Commentary

Media Person: Occupy Wall Street

OWSHow a handful of nameless anarchists morphed into the media’s most untamed beast.

Every now and then a movement has so much viral firepower behind it that it can become personified. And in the case of Occupy Wall Street, the protest didn’t just become a megastory. It became a metastory.

Of course, Occupy Wall Street isn’t a person. But in the way that one person can rise above the noise each year in the media business, OWS has also risen above the noise while also being the noise.

By now, everyone knows how it happened. Spawned by Adbusters, an obscure journal  for “culture jammers” and beloved by anarchists, the Occupy Wall Street Movement started out as an unformed protest in New York City, and soon spread to more than 1,500 cities around the world. From the beginning, it defied expectations of what it is, and is still stumping reporters trying to cover it.     

The Occupy Movement has become about the issues, but also about the movement itself. Because it lacks clear leadership it’s a story that’s been defined to some degree by the media coverage. It’s sort of like a feedback loop — one end feeds the other. And, like a viral video you can’t stop watching, sending or sharing, Occupy Wall Street shows no signs of letting up. Whether you agree or disagree with any of its points or tactics, it’s vaulted the “We are the 99%” message to the center of the global stage.

“This is the way protests will be done in the future, self-organizing, de-centered, not even tied to a specific geographic place, never mind a highly focused idea or issue,” says David Bloom, a media consultant focused on the intersection of tech, entertainment and politics.

In fact, that fuzziness has meant Occupy Wall Street has touched nearly every aspect of media this fall, from advertising to news to social buzz. It’s a movement that’s been fueled by social media, defined at times by journalistic media, and has impacted ad possibilities online. But while the movement has fed the content beast at Web publishers, most have missed the boat in using paid search to drive traffic, says comScore in a recent blog post. Searches for Occupy Wall Street drove 1.6 million visits to Web sites in the first three weeks of October. But few publishers have capitalized on this interest with paid search. More than 99% of the 1.6 million search click-throughs are occurring for organic search links rather than paid ones, comScore reports.

This underscores some of the general confusion in the advertising media surrounding the protests.

The protests have become a media phenomena not only because the protests are a legitimate news story, but because it’s a highly complicated one to cover. “There are stories that either try to portray the protestors as saints or ne’er-do-wells, but neither is correct,” Stephen Buckley, dean of faculty at The Poynter Institute and former managing editor for the St. Petersburg Times. “It is not black and white, and it is not a straightforward narrative.”

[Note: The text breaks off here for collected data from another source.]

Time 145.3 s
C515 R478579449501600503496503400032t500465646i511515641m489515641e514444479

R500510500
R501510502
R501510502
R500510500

The lack of leadership in the Occupy movement — though deliberate — adds another disconnect in the media’s ability to understand and report on the protests. Occupy Wall Street boldly declares on its site that it’s a “a leaderless people powered movement for democracy…to end the monied corruption of our democracy.” But who wrote the mission statement site visitors see? The lack of answers can confound the public, not to mention the media trying to cover it.

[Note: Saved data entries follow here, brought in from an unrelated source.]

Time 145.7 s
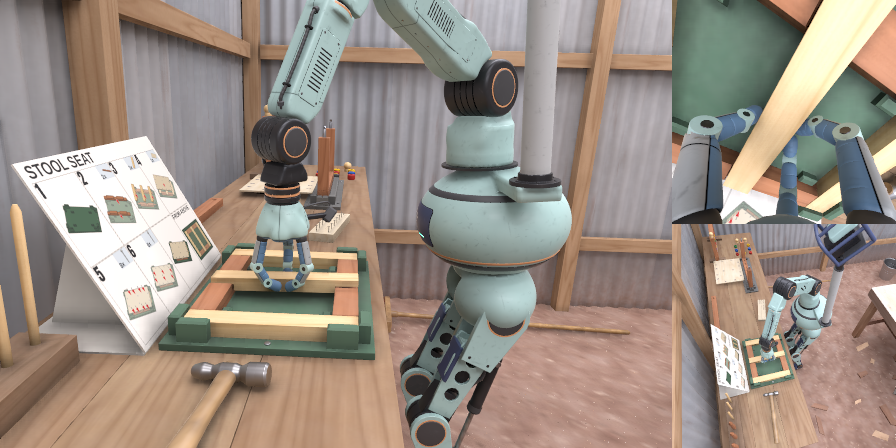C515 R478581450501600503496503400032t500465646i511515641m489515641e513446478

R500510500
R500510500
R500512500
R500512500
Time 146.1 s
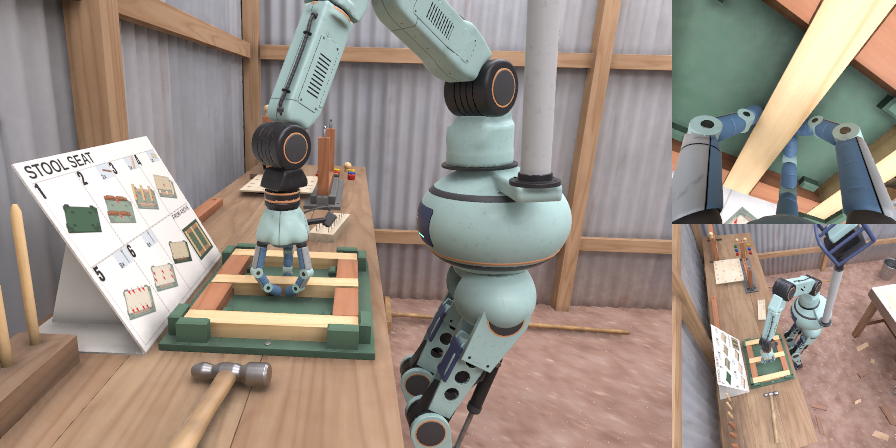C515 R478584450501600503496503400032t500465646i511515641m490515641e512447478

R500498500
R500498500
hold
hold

While it’s too soon to tell what impact OWS will continue to have on politics, its effect on media is already starting to show, say Morley Winograd and Michael D. Hais, co-authors of the newly published book “Millenial Momentum,” which looks at how the young generation is remaking American politics. “Simply interviewing self-appointed leaders, accepting press releases and statements, or even observing demonstrations from afar are likely to be ineffective methods of coverage. What is likely to emerge will be greater reliance on immersion in the events as they unfold by reporters, and constant examination of the social networking tweets
and postings of movement participants.” they write in an email interview. “This will, in turn, require greater skill at analyzing and synthesizing information
from disparate sources than many reporters now possess.”